I nodded, and stepped away as Tarani took my place beside Keeshah. The sha’um pressed the side of his face against Tarani’s hand, then lay his head on the ground and closed his eyes. Tarani settled herself in a kneeling position. Her hands stroked the big cat, and her voice rose and fell in a gentle, tuneless hum. I felt myself following the sound of it, letting it carry my thoughts into a soothing pattern which slowed gradually… .

I had to move away from them before I also fell into the deep, healing sleep Tarani’s hypnotic power could engender. When Keeshah was out, Tarani joined me and we stretched out among some bushes.

“It is not like Keeshah to overtire himself,” Tarani said. “He must be very eager to reach Yayshah.” She must have felt me tense up, because she asked: “What is wrong?”

“I’ve been pushing him,” I admitted. “Without meaning to—but pushing him, just the same.”

I didn’t need to do any more explaining than that. Tarani had been throne to point out to Thymas and me that she could read our true feelings through the actions of our sha’um. She was quiet for a long time.

“We have had a moment for ourselves,” she said at last. “But I have felt it myself—the need to be active again, to continue with this task that has been so strangely set for us.” She touched the hilt of the King’s sword. “I must take this to Eddarta, as soon as Yayshah and the cubs can make the trip.”

“Have you any idea when that will be?” I asked, perhaps a little too sharply.

“Has Yayshah not endured enough hardship for our sakes?” she said. “Displaced from the Valley, deprived of a den, and forced to travel throughout her pregnancy? I will not ask her to move again until she assures me she is willing.”

I bit back another sharp remark and tried to understand her feelings. “I don’t mean to push you, love,” I said. “It’s only that I have been thinking of the vineh. Because the Council controlled them and bred them for city workers, there are many more of them close to Raithskar than a natural colony would have produced. Free of the Ra’ira’s control, they’re reverting to their wild state. You remember what they were like outside of Sulis.”

She nodded and shuddered slightly. Two sha’um and three people against twenty disagreeable, adult male vineh. We had won—barely. Thymas and Ronar, his sha’um, already weakened, had taken the worst damage and had been quite some time recovering, even with the help of Tarani’s healing sleep.

“These aren’t quite that bad—they’re out of the habit of being nasty. The ones we ran into on the way out of town were easier to deal with than the Sulis group. But it won’t take much time before they’re a real threat to the safety of the people in and around Raithskar.”

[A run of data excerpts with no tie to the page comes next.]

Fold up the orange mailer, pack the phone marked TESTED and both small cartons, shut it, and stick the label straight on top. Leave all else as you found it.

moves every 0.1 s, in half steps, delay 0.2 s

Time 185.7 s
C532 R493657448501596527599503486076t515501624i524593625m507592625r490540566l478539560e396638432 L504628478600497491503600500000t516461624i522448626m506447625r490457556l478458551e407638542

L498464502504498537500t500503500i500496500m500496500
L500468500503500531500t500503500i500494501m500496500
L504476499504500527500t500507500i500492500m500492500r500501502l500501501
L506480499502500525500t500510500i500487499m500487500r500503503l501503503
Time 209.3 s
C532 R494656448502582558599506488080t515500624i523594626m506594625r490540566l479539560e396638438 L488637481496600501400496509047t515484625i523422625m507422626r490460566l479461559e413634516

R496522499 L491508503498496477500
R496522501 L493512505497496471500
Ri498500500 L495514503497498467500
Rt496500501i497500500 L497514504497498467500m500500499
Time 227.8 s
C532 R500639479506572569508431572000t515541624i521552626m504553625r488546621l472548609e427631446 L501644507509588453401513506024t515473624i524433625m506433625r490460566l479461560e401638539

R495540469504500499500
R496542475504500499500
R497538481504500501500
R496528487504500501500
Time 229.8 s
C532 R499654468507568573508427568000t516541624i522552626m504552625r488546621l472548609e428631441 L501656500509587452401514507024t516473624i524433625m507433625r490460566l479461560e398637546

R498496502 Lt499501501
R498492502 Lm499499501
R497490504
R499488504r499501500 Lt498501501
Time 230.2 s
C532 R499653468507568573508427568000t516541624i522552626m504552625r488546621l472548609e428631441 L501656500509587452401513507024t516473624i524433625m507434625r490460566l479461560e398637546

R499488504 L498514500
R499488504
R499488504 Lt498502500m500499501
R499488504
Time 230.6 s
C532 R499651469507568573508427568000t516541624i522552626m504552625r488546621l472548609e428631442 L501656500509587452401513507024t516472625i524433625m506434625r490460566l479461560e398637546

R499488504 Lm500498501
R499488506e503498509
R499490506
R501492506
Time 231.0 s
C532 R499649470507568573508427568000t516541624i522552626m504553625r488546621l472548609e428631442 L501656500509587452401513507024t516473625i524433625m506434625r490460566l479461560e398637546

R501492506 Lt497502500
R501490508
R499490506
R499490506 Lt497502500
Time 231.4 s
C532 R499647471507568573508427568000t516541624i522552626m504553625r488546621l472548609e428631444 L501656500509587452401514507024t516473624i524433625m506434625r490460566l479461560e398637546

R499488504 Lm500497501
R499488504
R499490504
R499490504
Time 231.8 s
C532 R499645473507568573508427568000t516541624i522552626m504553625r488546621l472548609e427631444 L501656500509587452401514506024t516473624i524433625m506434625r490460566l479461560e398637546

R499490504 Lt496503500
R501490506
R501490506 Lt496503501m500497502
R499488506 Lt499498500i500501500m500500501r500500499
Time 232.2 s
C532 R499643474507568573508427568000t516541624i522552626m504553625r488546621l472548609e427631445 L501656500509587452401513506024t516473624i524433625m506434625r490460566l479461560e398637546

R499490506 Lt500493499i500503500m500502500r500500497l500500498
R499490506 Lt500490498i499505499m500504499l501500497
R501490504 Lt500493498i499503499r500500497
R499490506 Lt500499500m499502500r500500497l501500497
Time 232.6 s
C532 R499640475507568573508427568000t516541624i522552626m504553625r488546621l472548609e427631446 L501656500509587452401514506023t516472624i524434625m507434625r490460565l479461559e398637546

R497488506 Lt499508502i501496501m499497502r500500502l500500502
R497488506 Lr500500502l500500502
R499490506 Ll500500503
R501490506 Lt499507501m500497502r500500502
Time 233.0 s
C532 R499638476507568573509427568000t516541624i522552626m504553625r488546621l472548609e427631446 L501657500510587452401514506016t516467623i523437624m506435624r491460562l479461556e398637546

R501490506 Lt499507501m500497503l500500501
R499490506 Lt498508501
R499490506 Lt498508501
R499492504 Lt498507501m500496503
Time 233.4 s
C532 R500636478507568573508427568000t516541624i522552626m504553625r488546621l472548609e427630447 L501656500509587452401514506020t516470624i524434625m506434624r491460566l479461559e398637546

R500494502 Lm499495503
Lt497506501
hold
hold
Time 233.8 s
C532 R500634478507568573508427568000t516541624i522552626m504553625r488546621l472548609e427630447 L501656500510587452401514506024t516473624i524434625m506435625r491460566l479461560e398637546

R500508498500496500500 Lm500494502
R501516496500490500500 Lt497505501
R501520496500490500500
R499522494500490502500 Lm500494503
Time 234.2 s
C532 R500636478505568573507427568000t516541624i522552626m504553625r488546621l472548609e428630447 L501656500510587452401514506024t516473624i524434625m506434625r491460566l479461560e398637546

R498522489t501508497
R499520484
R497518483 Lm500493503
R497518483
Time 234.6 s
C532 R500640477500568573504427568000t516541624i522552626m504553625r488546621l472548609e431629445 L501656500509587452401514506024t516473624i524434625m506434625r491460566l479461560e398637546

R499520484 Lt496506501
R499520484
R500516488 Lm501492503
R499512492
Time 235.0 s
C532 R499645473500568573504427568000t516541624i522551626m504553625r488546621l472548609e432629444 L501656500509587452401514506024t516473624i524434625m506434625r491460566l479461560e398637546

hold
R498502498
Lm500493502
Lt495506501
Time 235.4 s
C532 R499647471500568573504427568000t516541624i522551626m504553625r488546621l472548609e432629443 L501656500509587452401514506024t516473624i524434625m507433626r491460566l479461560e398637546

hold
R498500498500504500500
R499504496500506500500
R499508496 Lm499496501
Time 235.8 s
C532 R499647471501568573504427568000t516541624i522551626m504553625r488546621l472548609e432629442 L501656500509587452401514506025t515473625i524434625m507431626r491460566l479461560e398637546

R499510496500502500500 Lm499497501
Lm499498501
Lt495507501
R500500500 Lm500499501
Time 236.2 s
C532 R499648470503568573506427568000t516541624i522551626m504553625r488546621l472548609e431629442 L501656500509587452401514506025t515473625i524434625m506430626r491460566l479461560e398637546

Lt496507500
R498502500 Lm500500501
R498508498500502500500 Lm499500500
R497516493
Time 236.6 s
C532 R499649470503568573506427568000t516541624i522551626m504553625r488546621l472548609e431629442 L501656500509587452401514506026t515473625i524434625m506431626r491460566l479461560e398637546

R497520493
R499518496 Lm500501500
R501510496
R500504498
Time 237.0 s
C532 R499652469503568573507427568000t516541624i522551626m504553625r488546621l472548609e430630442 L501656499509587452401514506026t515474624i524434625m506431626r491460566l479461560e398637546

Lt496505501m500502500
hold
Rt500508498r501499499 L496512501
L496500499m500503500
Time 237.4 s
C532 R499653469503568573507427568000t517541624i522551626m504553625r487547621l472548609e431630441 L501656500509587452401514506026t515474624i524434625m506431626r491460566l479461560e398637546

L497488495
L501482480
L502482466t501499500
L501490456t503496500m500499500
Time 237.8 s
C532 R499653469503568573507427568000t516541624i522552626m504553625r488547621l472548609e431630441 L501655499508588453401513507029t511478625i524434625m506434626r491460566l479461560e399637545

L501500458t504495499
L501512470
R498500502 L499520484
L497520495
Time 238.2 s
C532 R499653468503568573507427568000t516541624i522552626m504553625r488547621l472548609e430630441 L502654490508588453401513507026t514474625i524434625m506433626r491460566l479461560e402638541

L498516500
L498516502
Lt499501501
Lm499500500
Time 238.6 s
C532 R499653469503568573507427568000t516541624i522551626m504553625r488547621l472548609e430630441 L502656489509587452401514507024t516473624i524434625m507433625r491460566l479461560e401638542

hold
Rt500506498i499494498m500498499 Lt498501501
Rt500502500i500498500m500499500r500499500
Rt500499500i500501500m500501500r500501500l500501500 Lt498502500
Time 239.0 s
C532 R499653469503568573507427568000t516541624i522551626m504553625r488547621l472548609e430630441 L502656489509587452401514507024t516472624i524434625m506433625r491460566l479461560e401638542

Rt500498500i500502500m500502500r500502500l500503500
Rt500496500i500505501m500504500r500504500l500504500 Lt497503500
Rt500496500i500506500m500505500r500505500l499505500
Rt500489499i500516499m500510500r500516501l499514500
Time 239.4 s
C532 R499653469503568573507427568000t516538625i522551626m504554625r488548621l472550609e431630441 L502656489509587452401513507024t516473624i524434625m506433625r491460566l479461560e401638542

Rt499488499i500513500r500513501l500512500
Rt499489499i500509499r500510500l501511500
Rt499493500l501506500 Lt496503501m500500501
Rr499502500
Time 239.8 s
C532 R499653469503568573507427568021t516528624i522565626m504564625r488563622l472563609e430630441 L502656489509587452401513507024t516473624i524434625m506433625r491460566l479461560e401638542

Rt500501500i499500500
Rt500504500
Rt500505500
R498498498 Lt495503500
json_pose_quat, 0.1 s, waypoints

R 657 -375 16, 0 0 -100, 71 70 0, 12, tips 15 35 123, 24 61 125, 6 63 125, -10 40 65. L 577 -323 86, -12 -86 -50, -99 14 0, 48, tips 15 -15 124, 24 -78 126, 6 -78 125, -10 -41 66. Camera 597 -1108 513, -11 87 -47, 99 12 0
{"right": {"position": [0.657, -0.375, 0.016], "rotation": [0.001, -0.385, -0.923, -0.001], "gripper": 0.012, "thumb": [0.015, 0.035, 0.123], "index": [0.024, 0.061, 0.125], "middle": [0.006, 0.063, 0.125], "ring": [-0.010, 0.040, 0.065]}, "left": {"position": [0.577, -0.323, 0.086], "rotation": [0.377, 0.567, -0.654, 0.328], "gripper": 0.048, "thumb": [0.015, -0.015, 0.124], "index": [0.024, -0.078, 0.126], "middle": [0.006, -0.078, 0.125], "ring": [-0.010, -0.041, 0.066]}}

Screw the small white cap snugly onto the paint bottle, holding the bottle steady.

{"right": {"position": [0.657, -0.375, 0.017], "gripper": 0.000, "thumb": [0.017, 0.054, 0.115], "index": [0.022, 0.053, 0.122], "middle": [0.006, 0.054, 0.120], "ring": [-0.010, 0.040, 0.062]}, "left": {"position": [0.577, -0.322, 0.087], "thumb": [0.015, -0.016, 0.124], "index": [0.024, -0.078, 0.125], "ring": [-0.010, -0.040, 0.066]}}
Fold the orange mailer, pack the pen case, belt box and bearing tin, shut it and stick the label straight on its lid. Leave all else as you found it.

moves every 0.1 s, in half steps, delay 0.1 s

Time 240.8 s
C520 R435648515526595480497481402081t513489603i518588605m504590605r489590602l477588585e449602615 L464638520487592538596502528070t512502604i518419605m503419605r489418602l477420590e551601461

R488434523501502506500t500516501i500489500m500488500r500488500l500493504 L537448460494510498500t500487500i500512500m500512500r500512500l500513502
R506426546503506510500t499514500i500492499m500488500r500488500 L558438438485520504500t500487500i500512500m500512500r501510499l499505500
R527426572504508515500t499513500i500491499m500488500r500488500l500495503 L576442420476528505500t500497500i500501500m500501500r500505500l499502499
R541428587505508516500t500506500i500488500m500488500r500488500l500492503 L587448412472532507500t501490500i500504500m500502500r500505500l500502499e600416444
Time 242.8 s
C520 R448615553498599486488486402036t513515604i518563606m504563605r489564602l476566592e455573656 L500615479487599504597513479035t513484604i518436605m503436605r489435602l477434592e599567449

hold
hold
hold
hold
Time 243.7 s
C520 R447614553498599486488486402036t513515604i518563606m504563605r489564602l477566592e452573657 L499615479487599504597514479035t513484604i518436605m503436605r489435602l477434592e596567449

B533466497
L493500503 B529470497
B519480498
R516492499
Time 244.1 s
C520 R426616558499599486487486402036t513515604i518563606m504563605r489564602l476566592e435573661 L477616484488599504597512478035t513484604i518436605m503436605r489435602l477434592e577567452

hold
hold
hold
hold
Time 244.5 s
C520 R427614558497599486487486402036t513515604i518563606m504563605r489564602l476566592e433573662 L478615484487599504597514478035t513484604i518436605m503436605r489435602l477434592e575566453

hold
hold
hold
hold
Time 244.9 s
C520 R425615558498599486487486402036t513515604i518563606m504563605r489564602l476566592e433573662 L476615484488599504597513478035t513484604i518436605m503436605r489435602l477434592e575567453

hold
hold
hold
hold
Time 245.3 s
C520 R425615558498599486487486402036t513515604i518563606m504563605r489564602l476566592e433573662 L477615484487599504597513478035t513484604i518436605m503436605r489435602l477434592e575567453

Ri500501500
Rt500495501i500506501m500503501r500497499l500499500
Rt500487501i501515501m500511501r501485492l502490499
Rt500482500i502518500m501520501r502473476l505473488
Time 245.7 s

“I understand that you feel a loyalty to your people,” Tarani said.

Something in her tone made me say, “They are your people now, too.”

“I have no
people
in that sense,” she said. “Volitar trained me to a life view that allows me nothing in common with Zefra and Indomel, my true family—for which I can only be grateful. Knowledge of my heritage and this present task prevents me from accepting the comfort of Thanasset’s home as my own. I have you, and Yayshah, and now this sword.”